As I said, two of my three articles will be in the encyclopedia. The third one, on open source, won't be in there, and here's why.

In the post I linked, I explained that the reviewer's comments, while certainly worthy of serious consideration, called for the article to be taken in a different direction, more women in computing in general than women in open source development communities in particular. I had intended to revise and resubmit the article until I realized that the research for the revisions was taking too much time away from my dissertation, plus the implementation of the reviewer's comments would have broadened the scope in such a way as to render the article no longer manageable (there was a 3500-word limit, and that included at least 15-20 bibliographical citations). So I decided to post the article here and notify the editors that I'd be withdrawing it.

I then got an email from one of the editors asking me to reconsider, pointing out that the reviewer's comments were only suggestions -- and in retrospect, I should have emailed the editors and asked them to look at my article and the comments to see what they thought before withdrawing it, but oh well. I figured I'd just ask! and see if they'd let me keep the article up if I reconsidered the withdrawal. I emailed the editors and told them I'd posted the article, and I explained that due to my ethical reservations about depublishing weblog content, and the fact that my article was linked at Linux Weekly News, I didn't intend to take the article down. (I didn't mention my other reservation, the sad irony of signing that kind of agreement for an article about open source.) I would have been fine with signing the copyright over to them as long as I had written permission to keep the article up; I would have added a blurb at the top explaining that the content of this post was (c) Idea Group, Inc. and that it was republished with permission. That's why I have the "unless otherwise noted" with my CC license on the left sidebar. But the editor checked with them, and they said no, they wouldn't publish my article if I intended to keep it on my site.
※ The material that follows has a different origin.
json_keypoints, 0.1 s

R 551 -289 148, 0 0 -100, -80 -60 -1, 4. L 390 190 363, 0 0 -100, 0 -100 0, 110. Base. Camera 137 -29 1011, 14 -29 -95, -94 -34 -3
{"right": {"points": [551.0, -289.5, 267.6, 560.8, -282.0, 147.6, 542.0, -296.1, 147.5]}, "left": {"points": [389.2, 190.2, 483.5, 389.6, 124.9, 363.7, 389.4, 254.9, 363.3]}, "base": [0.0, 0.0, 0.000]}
Maybe they'll modify the copyright agreement for this collection to make it a little less completely at odds with the subject matter; that would be nice. Not absolutely necessary -- lest I be thought some kind of radical -- but nice. This doesn't have to be all or nothing; they could do a Founder's Copyright, an Attribution-Noncommercial-NoDerivs Creative Commons license, which only allows people to make copies beyond the 10% allotted by fair use, or they could allow authors to publish chapters on their personal websites, something to acknowledge open source/ open access in some way. I doubt seriously that opting for a Founder's Copyright would cause them to lose a dime. Don't get me wrong, I like a lot of what Idea Group is doing -- they're publishing some very interesting work. My criticism is intended to be constructive.
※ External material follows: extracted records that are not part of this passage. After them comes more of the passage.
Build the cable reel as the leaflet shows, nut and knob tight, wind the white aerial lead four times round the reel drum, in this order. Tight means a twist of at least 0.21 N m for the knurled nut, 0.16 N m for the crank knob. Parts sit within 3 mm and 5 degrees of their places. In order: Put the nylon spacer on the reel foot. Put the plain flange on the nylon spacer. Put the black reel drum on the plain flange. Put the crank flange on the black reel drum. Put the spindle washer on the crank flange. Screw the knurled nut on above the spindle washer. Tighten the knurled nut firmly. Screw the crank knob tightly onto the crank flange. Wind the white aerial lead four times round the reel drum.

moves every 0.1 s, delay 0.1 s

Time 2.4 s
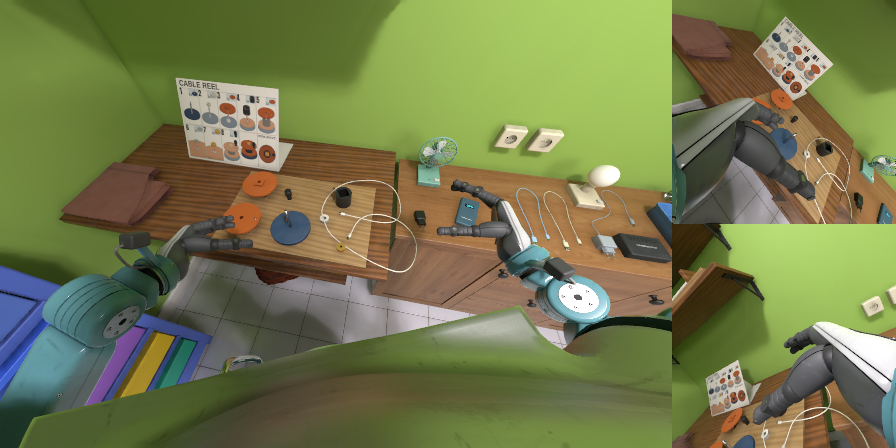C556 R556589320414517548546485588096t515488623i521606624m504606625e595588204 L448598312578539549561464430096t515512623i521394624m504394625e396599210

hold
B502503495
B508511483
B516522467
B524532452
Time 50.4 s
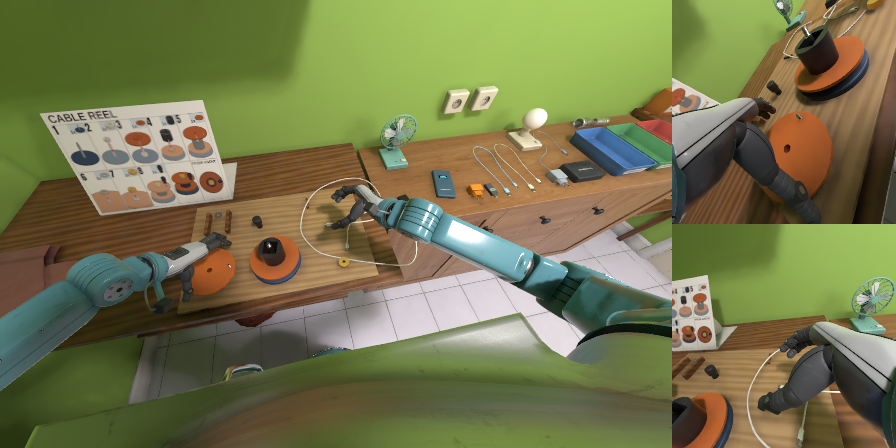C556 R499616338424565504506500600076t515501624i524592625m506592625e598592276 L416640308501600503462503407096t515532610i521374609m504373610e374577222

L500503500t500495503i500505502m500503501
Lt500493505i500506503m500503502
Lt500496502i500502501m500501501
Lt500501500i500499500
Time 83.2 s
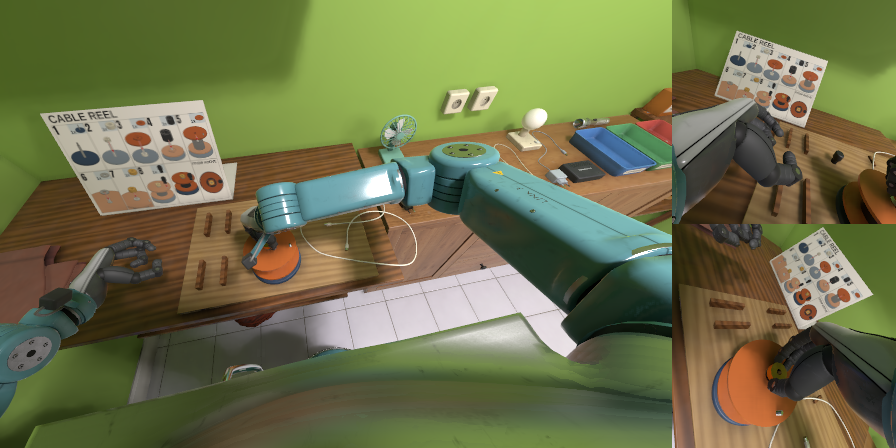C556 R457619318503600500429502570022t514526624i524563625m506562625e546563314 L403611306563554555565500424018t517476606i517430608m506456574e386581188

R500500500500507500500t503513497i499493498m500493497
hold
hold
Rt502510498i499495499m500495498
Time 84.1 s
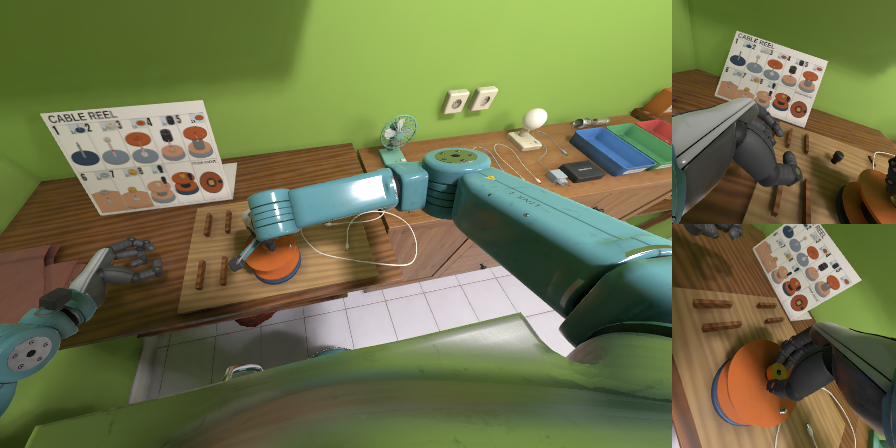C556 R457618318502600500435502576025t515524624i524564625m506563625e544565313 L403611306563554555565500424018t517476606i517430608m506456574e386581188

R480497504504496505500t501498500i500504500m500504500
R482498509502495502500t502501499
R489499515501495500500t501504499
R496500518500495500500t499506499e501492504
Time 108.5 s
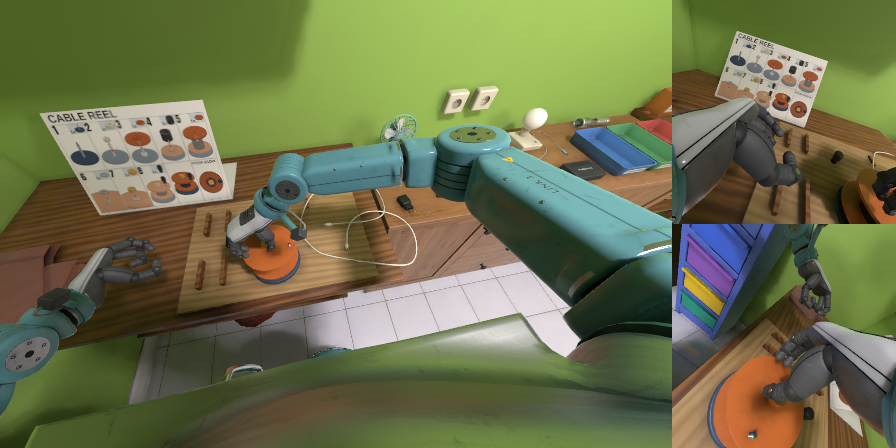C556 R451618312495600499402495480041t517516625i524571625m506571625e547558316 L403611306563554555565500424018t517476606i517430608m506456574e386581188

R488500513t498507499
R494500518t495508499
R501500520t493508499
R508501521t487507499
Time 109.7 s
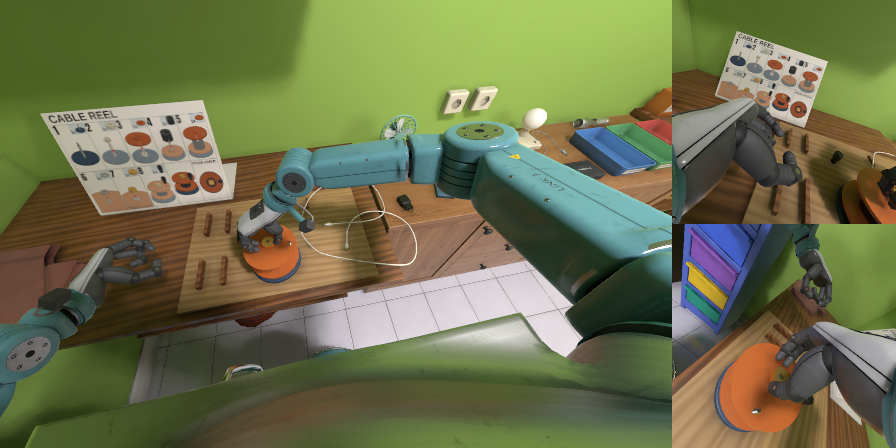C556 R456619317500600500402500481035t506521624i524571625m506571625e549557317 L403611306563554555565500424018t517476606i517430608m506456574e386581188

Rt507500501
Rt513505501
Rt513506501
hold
Bibliography of Scholarship on Copyright

A blurb about the bibliography:

The "Current copyright literature" website is a resource for keeping informed of current articles related to U.S. copyright law. This service is edited by Tobe Liebert, the Assistant Director for Collection Development & Special Projects at the Tarlton Law Library.

Here's the process: I review law journals and law reviews (and a great many other legal periodicals) as they are received in the library. I examine the table of contents of all of these publications and identify any article concerning U.S. copyright law. I then input the basic bibliographic information about each article into this database, and scan the first page of the article. The availability of the first page of the article should better enable readers to know if they are interested in reading the whole article.
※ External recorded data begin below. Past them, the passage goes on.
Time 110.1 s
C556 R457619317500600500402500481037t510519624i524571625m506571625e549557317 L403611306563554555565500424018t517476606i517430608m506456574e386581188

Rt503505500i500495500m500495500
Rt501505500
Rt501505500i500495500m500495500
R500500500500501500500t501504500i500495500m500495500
This website will be updated two to three times a week, depending on the volume of cites. This service is RSS-enabled to allow users to receive automatic notices of updates. The RSS feed address is http://web.austin.utexas.edu/law_library/copyright/rss.cfm.

My position on “fair use”: Only the first page of an article will be scanned and images will be deleted after 60 days. This service is for non-commercial, educational purposes only.

Although I'm in favor of goosing fair use a little more, especially for educational purposes, I think it's a fantastic thing Liebert is doing. Via Copyfight.